Per chi di voi ha seguito il processo in questa pagina, sia attraverso il «riscaldamento globale» di Fortnite, ma cosa avete fatto, sia attraverso le cronache del processo Epic Games contro Apple, che, per maggiore comprensione, ho cercato di organizzare in «unità logiche» Quindi che argomenti simili siano stati raggruppati e non distribuiti su tre settimane di interrogatori, saprete che è stato, nel senso di «spettacolo», alquanto deludente.

Né Epic Games aveva artiglieria ponderata pronta a sparare contro Apple, né Apple aveva una difesa schiacciante che avrebbe seppellito ogni possibilità per Epic di guardare in faccia i suoi utenti senza imbarazzo.

Piuttosto, quello che è successo è che le stesse argomentazioni che erano già state fatte fuori dal tribunale sono state ripetute fino alla nausea, solo ripetute da altre persone e con l’aiuto extra di testimoni professionali forniti da entrambe le parti.

In effetti, se si può trarre una conclusione, è che al giudice viene chiesto di decidere molto più del caso Apple, perché tutte le distinzioni che fa verranno utilizzate d’ora in poi in qualsiasi altra causa sugli app store che può accadere.
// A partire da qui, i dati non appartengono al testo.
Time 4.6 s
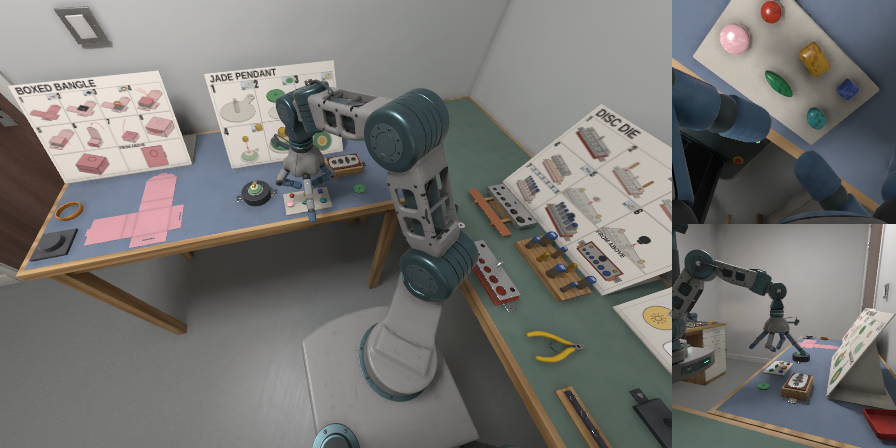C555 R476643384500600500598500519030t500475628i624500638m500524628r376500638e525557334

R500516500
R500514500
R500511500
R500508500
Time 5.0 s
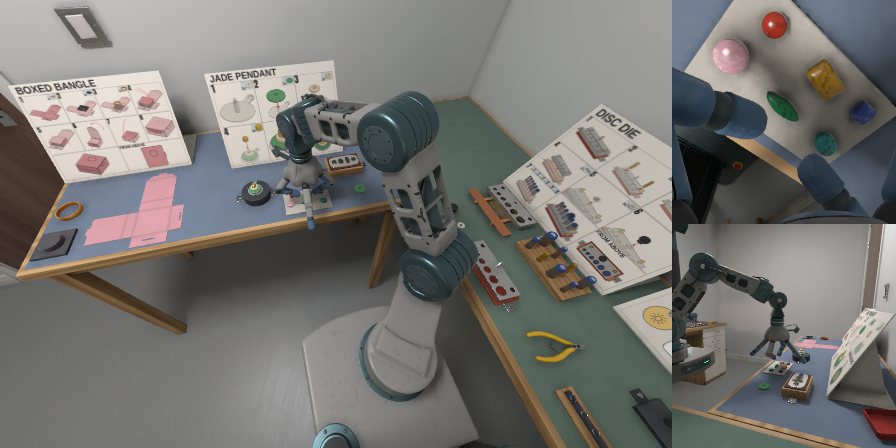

Ciò che viene chiesto al giudice è determinare, in primo luogo, in quale campo si gioca questa partita. Se è una finale della lega degli app store (dove Apple ha molta concorrenza), se è una battaglia tra piattaforme di gioco (dove lo stesso gioco può essere giocato su dispositivi diversi), o se si tratta effettivamente di stabilire se Apple ha il diritto di dettare regole esclusive (ed esclusive) su come e cosa opera nel suo negozio.

A seconda di dove il giudice mette il coltello, il risultato potrebbe favorire Apple o Epic Games.

Come abbiamo ripetuto più volte, anche nell’interessante chiacchierata che abbiamo avuto con l’avvocato Victor Salgado nel podcast, le argomentazioni di Epic Games hanno numerosi lati deboli, che fanno sembrare la loro strategia più una questione di «fuochi d’artificio» (come ha detto lui CEO in una mail a Microsoft) quello di condanna per l’ingiustizia di Apple.

Tutti gli argomenti di Epic – penso – avrebbero potuto essere sollevati in una causa senza infrangere le regole e sarebbero apparsi con più autorità morale rispetto a dare quell’argomento ad Apple che prima hanno rotto il mazzo e ora non vogliono sopportarne le conseguenze.

In realtà, non si tratta qui se Apple avrebbe potuto scegliere un altro sistema per consentire agli sviluppatori di pagare le tasse per l’utilizzo dell’App Store, in quegli anni in cui Steve Jobs presentava lo store senza sapere se esistesse o meno un mercato.

Ciò che Epic vuole è che Apple cambi le sue regole per soddisfare le sue esigenze.

Abbiamo anche detto molte volte che l’argomento secondo cui Apple fa molti soldi e quindi dovrebbe abbassare le sue commissioni è falso. Nessuno dice niente alle banche, alle compagnie petrolifere o alla Coca Cola, per molti milioni di dollari che entrano nelle loro imprese.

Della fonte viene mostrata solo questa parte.